Parsing error for some large Stata files

Question

Parsing error for some large Stata files

kuriwaki opened this issue 3 years ago · comments

The download and parsing for this large file errors out though I'm not sure why.

The get_file stage succeeds; it only fails in the parsing/reading stage. It is a large Stata dta file, and we call it as not ingested even though on the GUI it appears to be ingested.

out <- get_dataframe_by_doi("https://doi.org/10.7910/DVN/XFXJVY/GQMQLG")
# Error in get_dataframe_by_id(fileid = filedoi, .f = .f, original = original,  : 
#   read-in function was left NULL, but the target file is not ingested or you asked for 
# the original version. Please supply a .f argument.

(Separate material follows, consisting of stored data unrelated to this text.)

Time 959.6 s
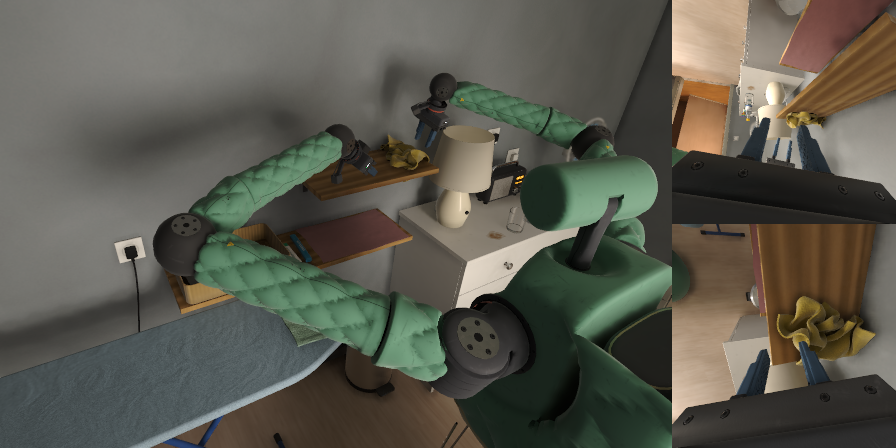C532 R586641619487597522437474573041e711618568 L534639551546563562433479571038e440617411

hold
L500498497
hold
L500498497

out <- get_dataframe_by_doi("https://doi.org/10.7910/DVN/XFXJVY/GQMQLG",  original = TRUE, .f = haven::read_dta)
# Error in df_parse_dta_file(spec, encoding, cols_skip, n_max, 
# skip, name_repair = .name_repair) : 
#   Failed to parse /private/var/folders/58/bg0qcxrs7s7fgf3x_qlj8njw0000gn/T/Rtmpi5QTMl/foo128340268bdd: 
# This version $ of the file format is not supported.

# the raw version works.
out <- get_file_by_doi("https://doi.org/10.7910/DVN/XFXJVY/GQMQLG")
class(out)
# [1] "raw"

Will Beasley · Answer 1 · Sat Jan 30 2021 03:55:03 GMT+0800 (China Standard Time)

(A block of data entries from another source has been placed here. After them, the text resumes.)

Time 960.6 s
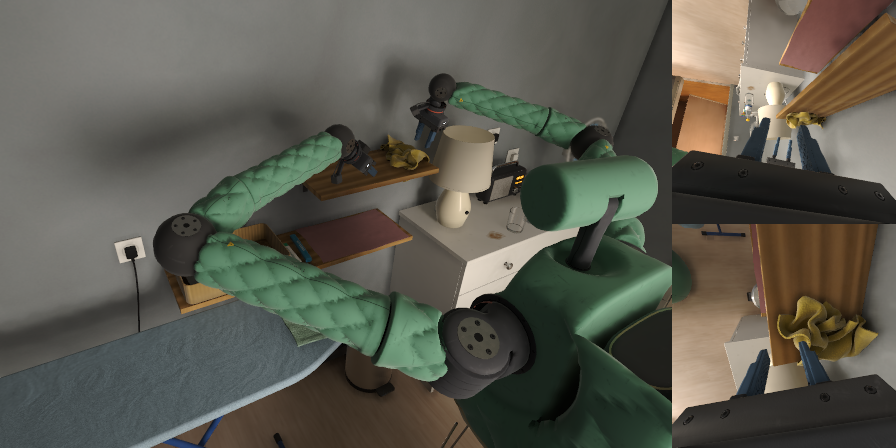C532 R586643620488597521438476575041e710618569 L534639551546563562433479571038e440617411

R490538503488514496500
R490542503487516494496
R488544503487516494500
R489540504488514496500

So is this a haven problem? Can haven convert it, independently from the dataverse package?

Shiro Kuriwaki · Answer 2 · Fri Feb 05 2021 11:08:16 GMT+0800 (China Standard Time)

It's relevant for dataverse in the sense that this was not a proble before 0.3.0 (see before and after as separate reprex's below). I think it might be something to do with the defaults in httr::GET -- maybe they were inadvertently changed.

# Version BEFORE 0.3.0 but after we patch fixed some get_file errors 
# remotes::install_github("IQSS/dataverse-client-r", 
#                         ref = "0b3d67c70cb90dbaf499d65c59972512f4a8eb7a")

library(dataverse)
library(haven)

packageVersion("dataverse")
#> [1] '0.2.1.9001'

out <- get_file(file = "CCES14_Common_Content_Validated.tab", 
                dataset  = "10.7910/DVN/XFXJVY", 
                server = "dataverse.harvard.edu")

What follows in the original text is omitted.